When Doudney the Anglican encountered the Baptist scholar’s works, he confessed they had ‘a savour and power for which we were scarcely prepared’. He goes on to say, ‘We love sound, full, so-called high-doctrine; but where the grace and the dew of the doctrine is there too, under the teaching, power and application of the Holy Ghost, it fixes that doctrine in the heart and conscience; and we defy men or devils thence to uproot it. An unctuous word dropped by the Holy Ghost upon the heart is like “cold water to a thirsty soul”; and whilst it exalts and endears a precious Christ, in his person, work and office, it is the most deadly artillery with which Satan and all the powers of darkness can be attacked. We are of the opinion that many of these savoury sweets, beloved, will drop from this honeycomb into your heart; and thus make


“Sovereign mercy dear to you,
And Jesus all in all.'”
These words were prefaced to Doudney’s edition of Gill’s commentary on the Song of Solomon which is couched throughout in the language of Eden and heaven. In producing Gill’s works, Doudney testifies that he is following God’s call to ‘print, preach, and practise (as God shall give you grace) the truth, the whole truth, and nothing but the truth. Let press, and pulpit, and parlour, echo and re-echo, with a living testimony for covenant love, covenant blood, and covenant salvation: and this shall be found the most effectual means of counteracting the artifices of Satan, and the cunning devices of pope, Puseyite, and all such sanctimonious but hypocritical pretenders.’

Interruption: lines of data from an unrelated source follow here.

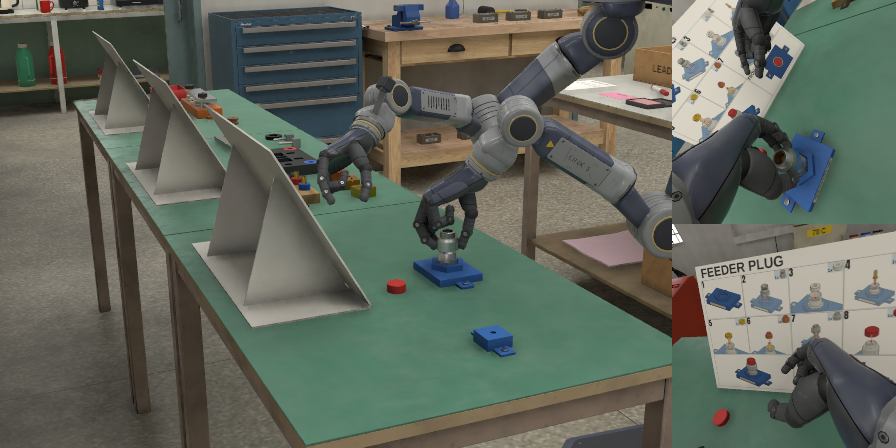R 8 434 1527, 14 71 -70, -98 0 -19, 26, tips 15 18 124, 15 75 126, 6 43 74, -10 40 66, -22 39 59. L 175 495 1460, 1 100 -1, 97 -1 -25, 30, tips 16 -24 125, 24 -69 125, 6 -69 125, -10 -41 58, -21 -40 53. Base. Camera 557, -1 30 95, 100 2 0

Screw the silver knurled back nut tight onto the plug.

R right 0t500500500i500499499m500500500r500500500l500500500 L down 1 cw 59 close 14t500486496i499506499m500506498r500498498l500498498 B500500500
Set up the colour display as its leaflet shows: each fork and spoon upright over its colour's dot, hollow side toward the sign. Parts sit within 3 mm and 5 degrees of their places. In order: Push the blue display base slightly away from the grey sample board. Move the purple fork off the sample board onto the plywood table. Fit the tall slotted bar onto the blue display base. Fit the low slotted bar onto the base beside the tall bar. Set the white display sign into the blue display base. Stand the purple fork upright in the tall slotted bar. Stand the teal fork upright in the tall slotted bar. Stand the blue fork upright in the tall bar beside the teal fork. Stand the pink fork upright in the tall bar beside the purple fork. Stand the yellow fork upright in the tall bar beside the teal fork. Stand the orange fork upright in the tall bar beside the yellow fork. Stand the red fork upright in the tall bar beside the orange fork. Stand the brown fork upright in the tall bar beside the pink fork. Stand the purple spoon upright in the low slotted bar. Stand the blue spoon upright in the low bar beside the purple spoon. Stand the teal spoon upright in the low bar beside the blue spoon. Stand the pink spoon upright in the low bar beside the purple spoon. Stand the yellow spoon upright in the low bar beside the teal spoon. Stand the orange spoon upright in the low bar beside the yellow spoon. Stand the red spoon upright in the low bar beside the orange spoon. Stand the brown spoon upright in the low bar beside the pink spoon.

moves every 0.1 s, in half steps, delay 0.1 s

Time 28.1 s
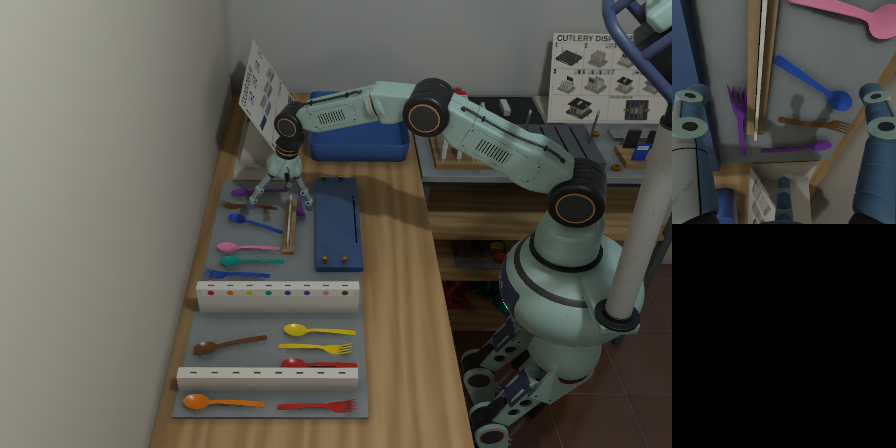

Times have changed and any biographer attempting to write a ‘life’ of Gill, particularly in this modern age of doctrinal confusion and distaste for Reformed theology, is in danger of putting his foot into a hornet’s nest of controversy. Anyone who speaks his mind as clearly and, at times, as sternly as did John Gill must be expected to cause opposition and resentment in those who feel their fur is being brushed the wrong way. The surprising fact, however, is that during the entire period of Gill’s ministry few within his own denomination reacted violently against him and Gill was able to unite many on a sound doctrinal basis who had formerly been at sixes and sevens on doctrinal issues. Ivimey, the Baptist historian, claimed that Gill’s words were universally accepted as ‘almost oracular among the Baptists’.[8] Outside of Baptist circles there was also little marked opposition from evangelicals. Even John Wesley, who campaigned against Gill’s teaching on the need for Christ’s imputed righteousness, election and the perseverance of the saints, kept a good opinion of his strongest contestant. After firing a few broadsides against Gill’s Calvinism which Gill more than adequately debunked, Wesley hoisted the white flag and retired from combat. Talking one day to Toplady, Wesley affirmed of Gill, ‘He is a positive man, and fights for his own opinions through thick and thin.'[9] If Gill’s most ardent enemies spoke of him in this positive way, one can imagine how high an opinion his many friends must have had of him.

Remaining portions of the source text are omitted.